= Louis-Pierre Dillais =

French businessman

Louis-Pierre Dillais is a French businessman. He acknowledged his involvement with the sinking of the Rainbow Warrior in an interview with New Zealand State broadcaster TVNZ in 2005. Admiral Pierre Lacoste said in 2005 to the New Zealand Herald that Dillais was not part of the "third team".

==Life==
According to Greenpeace, his father-in-law is former Foreign Minister Jean François-Poncet.
In 1994, French Defence Minister François Léotard appointed Dillais as chief of the private office of the Minister of Defence, in charge of military intelligence.
Dillais had already "worked for the general secretariat of the 'Defense National', attached to Prime Ministerial Services, in charge of European-Atlantic affairs".

A 1996 account in the Times of London, according to Harper's Magazine, links him to politics- and arms-related money laundering.

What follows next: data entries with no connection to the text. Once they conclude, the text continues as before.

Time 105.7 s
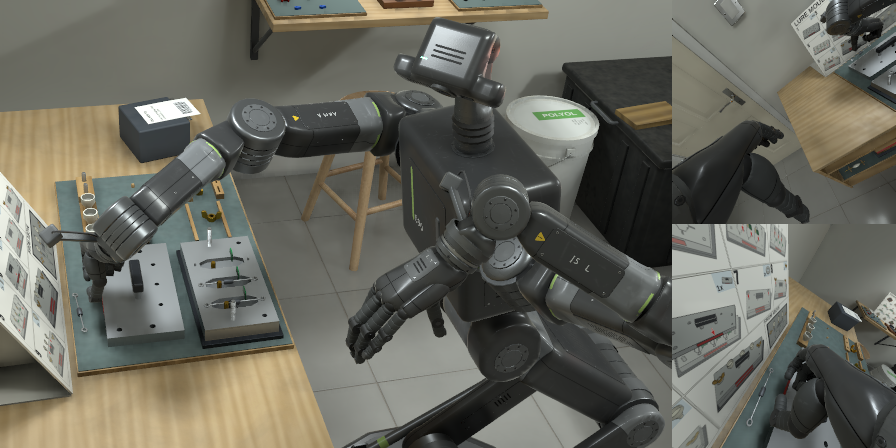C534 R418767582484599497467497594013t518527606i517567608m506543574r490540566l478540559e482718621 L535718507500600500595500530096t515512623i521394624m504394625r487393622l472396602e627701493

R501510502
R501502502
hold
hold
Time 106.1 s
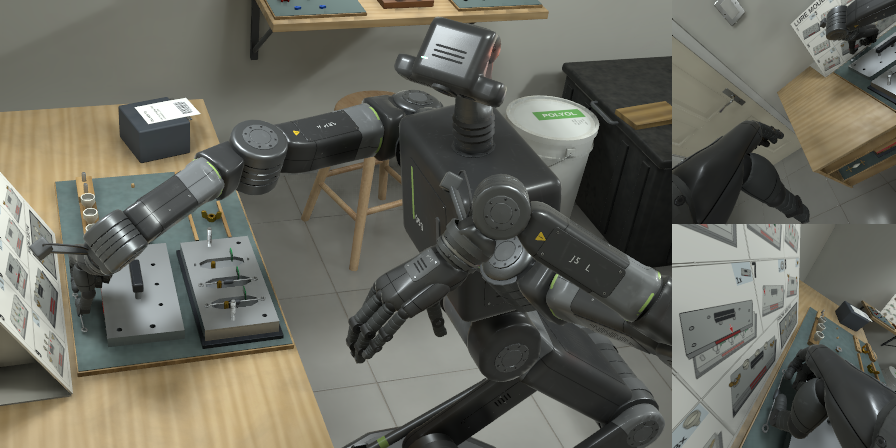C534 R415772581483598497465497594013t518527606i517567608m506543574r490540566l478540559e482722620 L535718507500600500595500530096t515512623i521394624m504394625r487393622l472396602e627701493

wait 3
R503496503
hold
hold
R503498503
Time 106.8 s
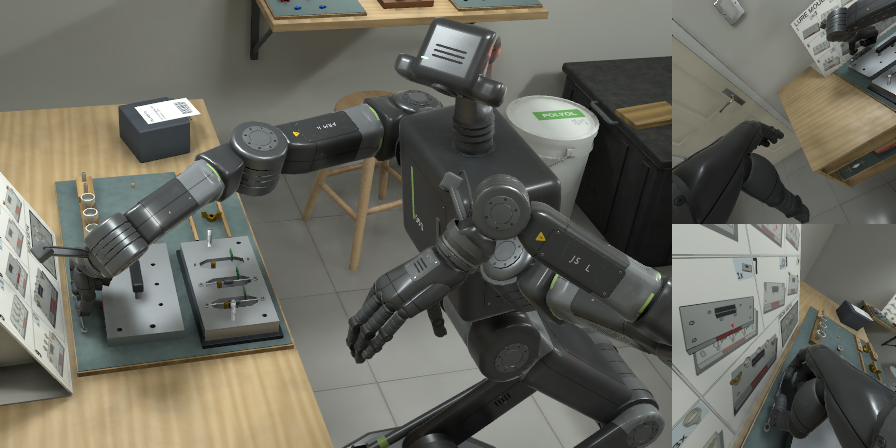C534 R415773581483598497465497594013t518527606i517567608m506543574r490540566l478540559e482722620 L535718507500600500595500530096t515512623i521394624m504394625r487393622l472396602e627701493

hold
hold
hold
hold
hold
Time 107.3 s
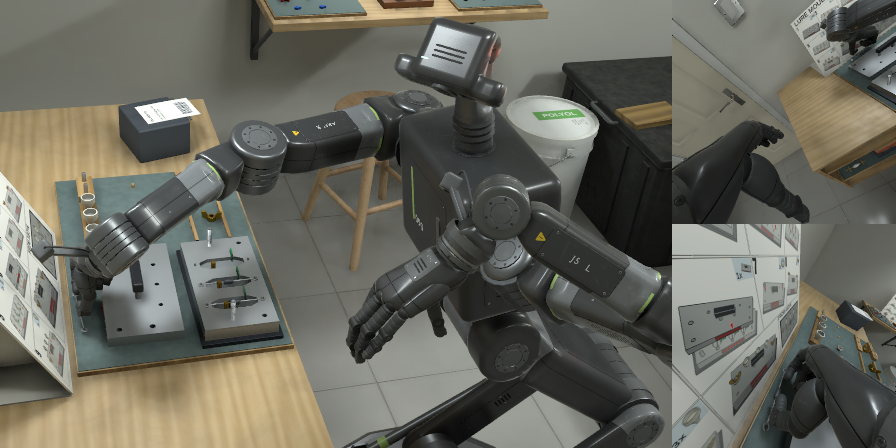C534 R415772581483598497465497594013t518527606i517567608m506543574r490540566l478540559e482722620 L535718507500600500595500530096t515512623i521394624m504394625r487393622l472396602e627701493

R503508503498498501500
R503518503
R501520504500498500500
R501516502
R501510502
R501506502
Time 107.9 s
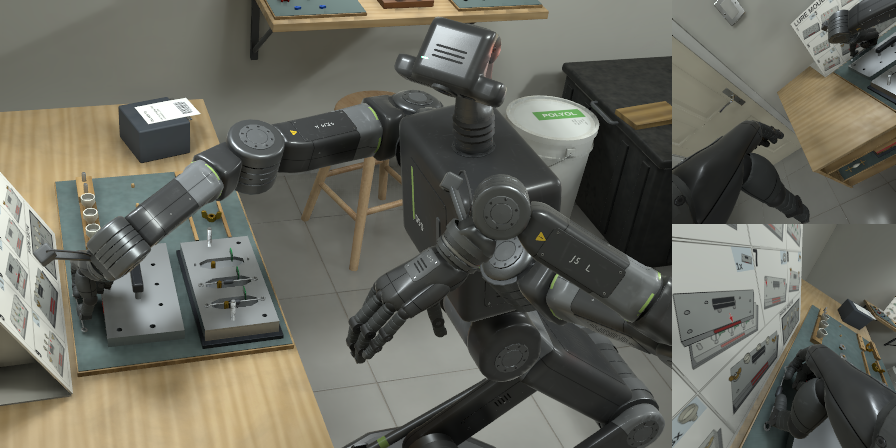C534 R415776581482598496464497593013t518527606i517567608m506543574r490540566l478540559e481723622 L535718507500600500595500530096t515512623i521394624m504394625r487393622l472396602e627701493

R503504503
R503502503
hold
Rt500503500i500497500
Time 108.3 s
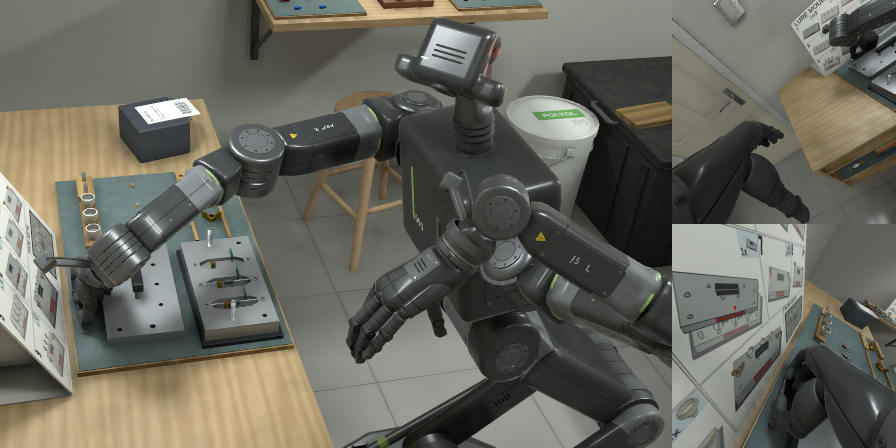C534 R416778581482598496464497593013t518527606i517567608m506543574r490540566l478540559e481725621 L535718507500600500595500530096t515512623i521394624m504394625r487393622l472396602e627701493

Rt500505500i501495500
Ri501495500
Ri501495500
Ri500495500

He was reported in 2007 as living in Virginia.

In 2012, De Standaard wrote that he is a former agent of the DGSE, while Greenpeace called him a terrorist.
De Morgen reported that he was holding a top position in the FN Herstal U.S. operations unit since 2005.

Minister Jean-Claude Marcourt defended Dillais' position as an "internal decision by FN Herstal." and the Rainbow Warrior an "internal French" issue.
In response to a parliamentary question by Bert Anciaux about Dillais, minister Joëlle Milquet says she will screen background check measures in a workgroup, aimed at more companies in more sectors.

In 2012, Greenpeace called for his deportation.